Dr Richard Sezibera, Rwanda’s minister of foreign affairs, confirmed the ambassador had left the country. In an interview with the state owned newspaper, The New Times, Sezibera said the Germany envoy was recalled by his own government after Kigali informed them about his ‘unacceptable behaviour’.
“We informed his government of the unacceptable behavior of the ambassador, gave them evidence of this behavior and requested them to take appropriate action. They decided to recall him before the end of his term,”
Sezibera
According to a popular Germany newspaper, Welt, Woeste had penned a dossier criticising the regime in Kigali, but the dossier, which was sent to Germany’s foreign office, was intercepted by Rwanda’s intelligence services.
Efforts to get a comment from the German Ambassador to Uganda, Dr Albrecht Conze, about his colleague, remained futile as he could not pick his calls. However, a security source privy to what transpired, revealed that the Woeste e-mail to the federal minister for foreign affairs, Heiko Maas, was critical on Kagame’s pursuit of those who were opposed to him. In his e-mail, the ambassador informed Maas of the several arrests of senior military and political officers
This is the second time Rwanda is expelling a German ambassador. In 2008, Rwanda ordered the German ambassador to leave the country and recalled its envoy in Berlin after the arrest of its chief of protocol Rtd Lt Col. Rose Kabuye at Frankfurt Airport. Kabuye was in Frankfurt to prepare for a visit by Rwanda’s President Paul Kagame who was on a tour of Europe.

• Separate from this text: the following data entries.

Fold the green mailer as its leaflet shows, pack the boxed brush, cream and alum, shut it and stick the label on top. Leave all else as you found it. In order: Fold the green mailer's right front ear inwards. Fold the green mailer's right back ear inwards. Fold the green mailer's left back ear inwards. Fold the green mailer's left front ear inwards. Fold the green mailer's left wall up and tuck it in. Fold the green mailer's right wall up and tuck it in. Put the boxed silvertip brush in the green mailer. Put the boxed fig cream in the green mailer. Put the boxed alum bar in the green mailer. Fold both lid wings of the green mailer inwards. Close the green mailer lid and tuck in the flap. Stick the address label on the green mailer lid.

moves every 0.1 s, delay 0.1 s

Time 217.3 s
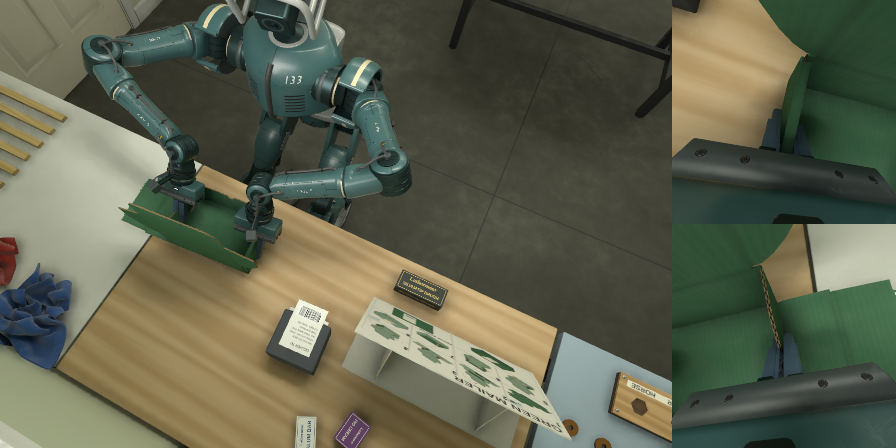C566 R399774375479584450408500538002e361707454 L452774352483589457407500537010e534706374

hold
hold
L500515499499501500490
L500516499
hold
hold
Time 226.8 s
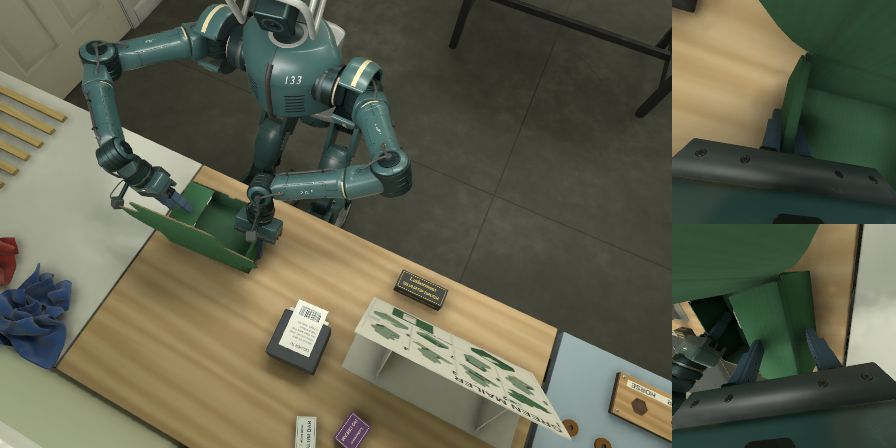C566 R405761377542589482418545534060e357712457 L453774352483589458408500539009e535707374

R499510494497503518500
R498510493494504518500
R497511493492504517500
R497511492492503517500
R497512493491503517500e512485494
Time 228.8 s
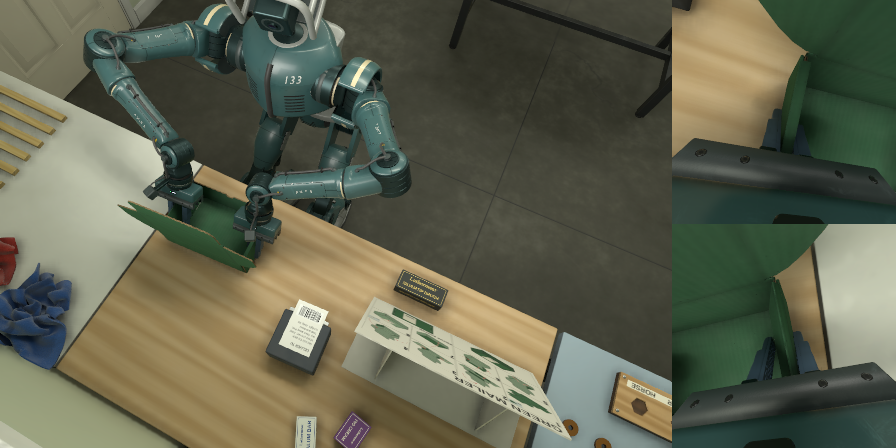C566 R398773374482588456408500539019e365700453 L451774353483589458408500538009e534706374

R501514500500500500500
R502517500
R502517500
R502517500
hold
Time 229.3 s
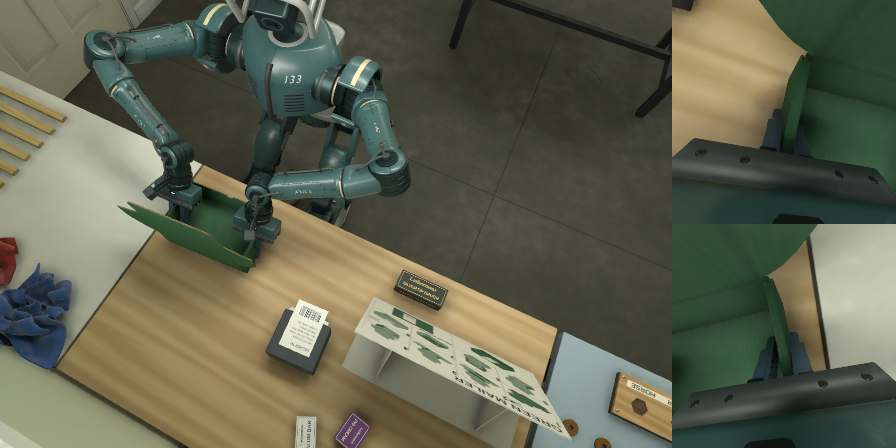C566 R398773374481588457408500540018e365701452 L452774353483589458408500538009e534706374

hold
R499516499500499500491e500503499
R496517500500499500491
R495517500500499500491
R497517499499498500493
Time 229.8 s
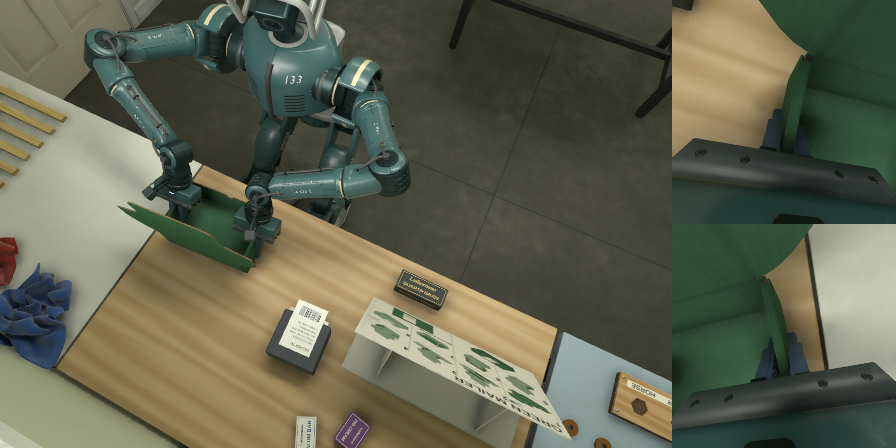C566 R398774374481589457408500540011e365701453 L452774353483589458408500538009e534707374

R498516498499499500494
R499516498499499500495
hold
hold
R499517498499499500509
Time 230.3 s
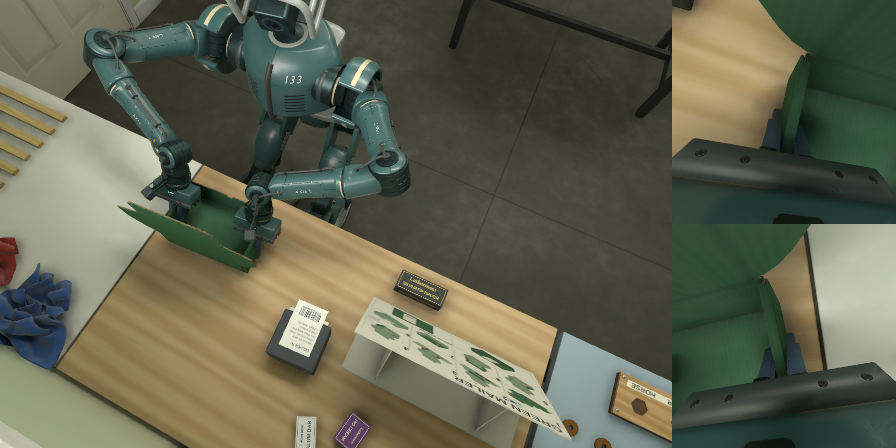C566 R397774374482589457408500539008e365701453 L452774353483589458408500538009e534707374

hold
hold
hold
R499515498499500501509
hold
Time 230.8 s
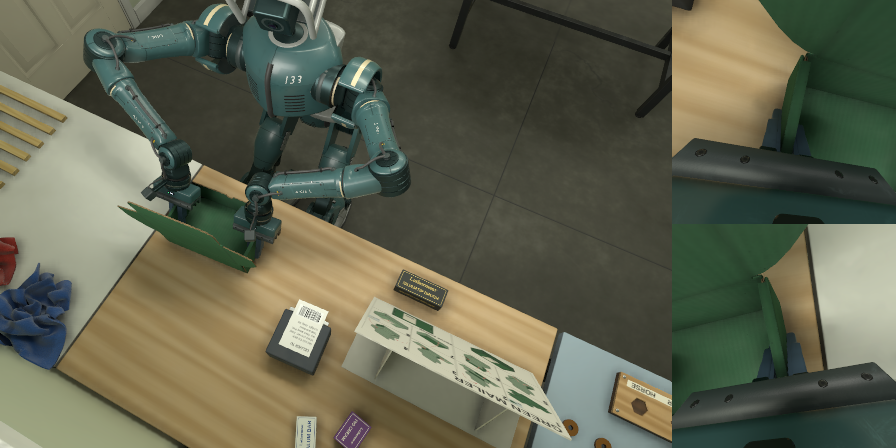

Kabuye, Rwanda’s director of state protocol, was arrested by German police, who acted on a 2006 international warrant issued by France for her and eight other Rwandans for their alleged complicity in the 1994 Rwandan genocide. Kagame visited Kabuye in Germany to reassure her of his support ahead of her possible trial in France.
France wanted to question Kabuye about a 1994 plane crash that killed the then President Juvenal Habyarimana. Habyarimana’s plane was hit by a missile and his death was the prelude to a rampage in which Hutu extremists slaughtered 800,000 Tutsis and some moderate Hutus. Kagame was the leader of the Rwandan Patriotic Front that defeated the government’s Hutu militias to end the genocide.
Kagame has of recent been under sharp criticism from some of his close colleagues who have since fallen out with him over claims of personalising power and eliminating those he deems as serious opponents.